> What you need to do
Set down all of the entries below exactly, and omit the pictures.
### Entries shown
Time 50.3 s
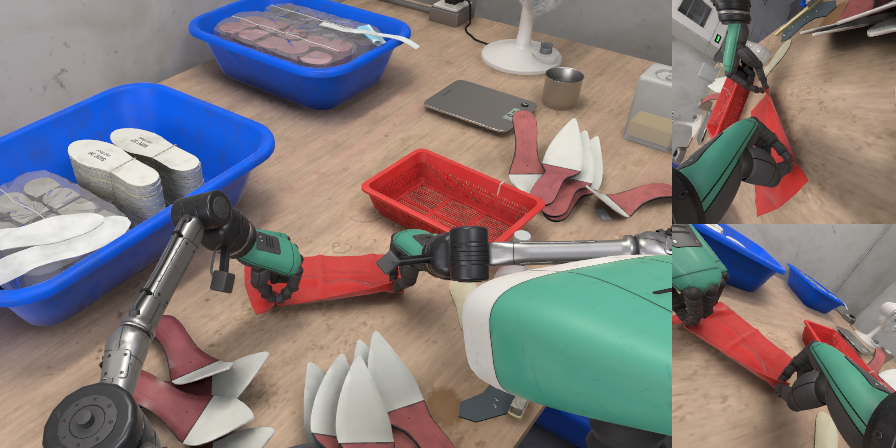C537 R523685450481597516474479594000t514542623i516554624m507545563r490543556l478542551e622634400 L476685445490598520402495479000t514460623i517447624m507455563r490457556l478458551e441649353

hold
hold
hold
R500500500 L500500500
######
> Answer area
Time 50.3 s
C537 R523685450481597516474479594000t514542623i516554624m507545563r490543556l478542551e622634400 L476685445490598520402495479000t514460623i517447624m507455563r490457556l478458551e441649353

hold
hold
hold
R500500500 L500500500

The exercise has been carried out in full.